I think in many ways Maude and Jack are the heart of the story in The Ruin. They’re sister and brother- in the prologue Maude is only fifteen, and Jack is five. She loves him very much, would do anything to protect him. I’m the middle child in a family of seven. When I was growing up it was absolutely normal and expected that older children would care for their younger siblings, as I did for my two youngest siblings. Even though I was very young, I still remember feeling that fierce protectiveness, that almost maternal feeling, towards them. There’s such an innocence about Maude, even those she’s seen so much. For her it’s very simple, and to me there’s something both childlike and powerful about that simplicity. Jack is her brother and she loves him and it’s up to her to keep him safe. But of course the world is a complicated place, and I wanted to try to work out what happens after. What happens to the Maudes of the world after they do the saving. And that’s really what The Ruin is about.

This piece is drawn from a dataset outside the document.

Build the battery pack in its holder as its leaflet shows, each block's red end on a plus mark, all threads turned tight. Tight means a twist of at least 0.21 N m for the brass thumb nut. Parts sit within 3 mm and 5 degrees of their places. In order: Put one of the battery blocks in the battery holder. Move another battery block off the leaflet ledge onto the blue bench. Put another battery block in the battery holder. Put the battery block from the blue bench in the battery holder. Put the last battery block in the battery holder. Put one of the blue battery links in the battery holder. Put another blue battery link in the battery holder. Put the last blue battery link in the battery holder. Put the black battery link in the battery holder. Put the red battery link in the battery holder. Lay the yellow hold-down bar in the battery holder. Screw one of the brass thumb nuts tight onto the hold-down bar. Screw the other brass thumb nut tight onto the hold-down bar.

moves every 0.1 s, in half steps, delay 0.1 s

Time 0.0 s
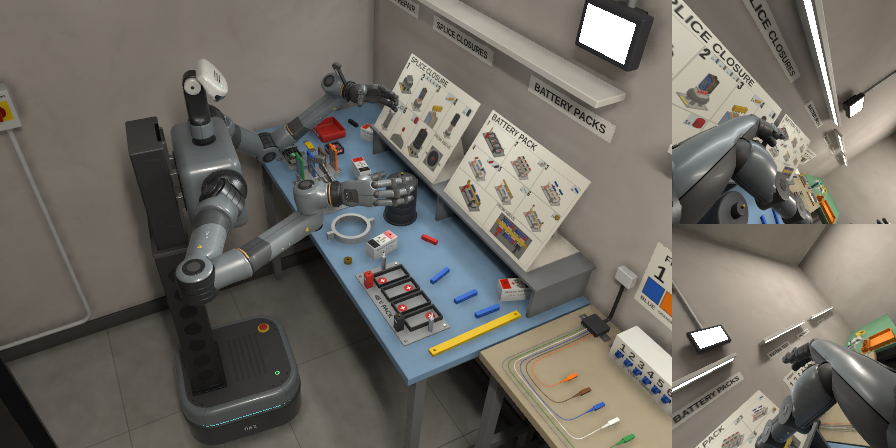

And The Scholar? what brought you to write that book?
I think all writers bring their life experience to their books and I’m no exception. When I was a lawyer I worked with tech companies – everything from biotechnology to heavy industry – and I worked on international contracts, so I had an opportunity to really look at that world from the inside out. Thankfully none of the companies I worked for operated quite like the company that features in The Scholar! I’m also very interested in the more subtle forms of corruption we see in our world today. People with a great deal of money and power have the ability to bend the world around them, without every having to step over the line legally or engage in outright bribery. I wanted to shine a light on that too.
What has been the highlight of your writing career so far?
There have been so many amazing moments, from the first offer of representation from a literary agent, to the first offer of publication (that knocked my socks off!). I think the moment that had me really shaking my head was when I did a panel with Louise Penny at Adelaide Festival. I think it was my second event ever as a writer, and we had more than five hundred people in the audience (all there to see Louise, needless to say!). But Louise was so kind and so generous and so very funny. I’ll never forget that moment. An absolute highlight. Still, the best thing about it all (and sorry to sound so worthy!) is the writing itself, and working with my editors. That’s what it’s all about at the end of the day.
Where to from here?
Well, I’ve just delivered the structural edit of my third book, The Good Turn, which will be out in 2020. That book is the third in the Cormac Reilly series, and for me it really rounds off the story in The Ruin and The Scholar. All of the books can be read as stand-alone novels, but I think they will be most rewarding if read in turn. So now I’m waiting on my copy-edit, and planning my next book!